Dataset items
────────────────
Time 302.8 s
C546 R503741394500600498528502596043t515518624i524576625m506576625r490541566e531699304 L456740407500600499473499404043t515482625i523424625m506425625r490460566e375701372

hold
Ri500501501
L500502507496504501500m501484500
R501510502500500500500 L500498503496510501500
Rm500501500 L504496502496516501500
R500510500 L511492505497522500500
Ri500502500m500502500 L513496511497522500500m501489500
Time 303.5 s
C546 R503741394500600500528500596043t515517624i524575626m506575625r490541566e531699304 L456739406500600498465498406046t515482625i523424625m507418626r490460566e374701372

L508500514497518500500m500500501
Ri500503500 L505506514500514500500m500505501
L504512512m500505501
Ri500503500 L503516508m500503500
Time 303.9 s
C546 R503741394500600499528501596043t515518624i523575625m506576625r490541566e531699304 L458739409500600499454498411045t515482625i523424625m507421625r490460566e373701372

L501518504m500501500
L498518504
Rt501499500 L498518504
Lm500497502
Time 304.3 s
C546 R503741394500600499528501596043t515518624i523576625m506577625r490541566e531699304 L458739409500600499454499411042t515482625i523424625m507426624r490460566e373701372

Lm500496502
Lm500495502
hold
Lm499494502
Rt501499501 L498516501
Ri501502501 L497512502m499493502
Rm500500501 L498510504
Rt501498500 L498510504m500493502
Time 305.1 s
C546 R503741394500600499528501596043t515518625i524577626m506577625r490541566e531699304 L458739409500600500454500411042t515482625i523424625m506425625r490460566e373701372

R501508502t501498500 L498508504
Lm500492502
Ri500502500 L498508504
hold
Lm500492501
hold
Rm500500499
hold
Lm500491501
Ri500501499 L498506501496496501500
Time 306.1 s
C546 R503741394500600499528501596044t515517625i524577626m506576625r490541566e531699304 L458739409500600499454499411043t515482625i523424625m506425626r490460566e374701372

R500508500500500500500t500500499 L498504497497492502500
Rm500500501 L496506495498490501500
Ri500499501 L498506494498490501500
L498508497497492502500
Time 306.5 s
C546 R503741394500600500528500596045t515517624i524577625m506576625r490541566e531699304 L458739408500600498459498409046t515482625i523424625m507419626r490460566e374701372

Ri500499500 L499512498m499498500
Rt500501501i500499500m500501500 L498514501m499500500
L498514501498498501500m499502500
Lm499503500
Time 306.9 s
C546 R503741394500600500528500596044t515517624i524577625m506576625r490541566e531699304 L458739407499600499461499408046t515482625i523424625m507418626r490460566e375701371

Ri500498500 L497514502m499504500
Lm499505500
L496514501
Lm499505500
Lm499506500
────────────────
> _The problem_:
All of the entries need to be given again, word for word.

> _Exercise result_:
Time 302.8 s
C546 R503741394500600498528502596043t515518624i524576625m506576625r490541566e531699304 L456740407500600499473499404043t515482625i523424625m506425625r490460566e375701372

hold
Ri500501501
L500502507496504501500m501484500
R501510502500500500500 L500498503496510501500
Rm500501500 L504496502496516501500
R500510500 L511492505497522500500
Ri500502500m500502500 L513496511497522500500m501489500
Time 303.5 s
C546 R503741394500600500528500596043t515517624i524575626m506575625r490541566e531699304 L456739406500600498465498406046t515482625i523424625m507418626r490460566e374701372

L508500514497518500500m500500501
Ri500503500 L505506514500514500500m500505501
L504512512m500505501
Ri500503500 L503516508m500503500
Time 303.9 s
C546 R503741394500600499528501596043t515518624i523575625m506576625r490541566e531699304 L458739409500600499454498411045t515482625i523424625m507421625r490460566e373701372

L501518504m500501500
L498518504
Rt501499500 L498518504
Lm500497502
Time 304.3 s
C546 R503741394500600499528501596043t515518624i523576625m506577625r490541566e531699304 L458739409500600499454499411042t515482625i523424625m507426624r490460566e373701372

Lm500496502
Lm500495502
hold
Lm499494502
Rt501499501 L498516501
Ri501502501 L497512502m499493502
Rm500500501 L498510504
Rt501498500 L498510504m500493502
Time 305.1 s
C546 R503741394500600499528501596043t515518625i524577626m506577625r490541566e531699304 L458739409500600500454500411042t515482625i523424625m506425625r490460566e373701372

R501508502t501498500 L498508504
Lm500492502
Ri500502500 L498508504
hold
Lm500492501
hold
Rm500500499
hold
Lm500491501
Ri500501499 L498506501496496501500
Time 306.1 s
C546 R503741394500600499528501596044t515517625i524577626m506576625r490541566e531699304 L458739409500600499454499411043t515482625i523424625m506425626r490460566e374701372

R500508500500500500500t500500499 L498504497497492502500
Rm500500501 L496506495498490501500
Ri500499501 L498506494498490501500
L498508497497492502500
Time 306.5 s
C546 R503741394500600500528500596045t515517624i524577625m506576625r490541566e531699304 L458739408500600498459498409046t515482625i523424625m507419626r490460566e374701372

Ri500499500 L499512498m499498500
Rt500501501i500499500m500501500 L498514501m499500500
L498514501498498501500m499502500
Lm499503500
Time 306.9 s
C546 R503741394500600500528500596044t515517624i524577625m506576625r490541566e531699304 L458739407499600499461499408046t515482625i523424625m507418626r490460566e375701371

Ri500498500 L497514502m499504500
Lm499505500
L496514501
Lm499505500
Lm499506500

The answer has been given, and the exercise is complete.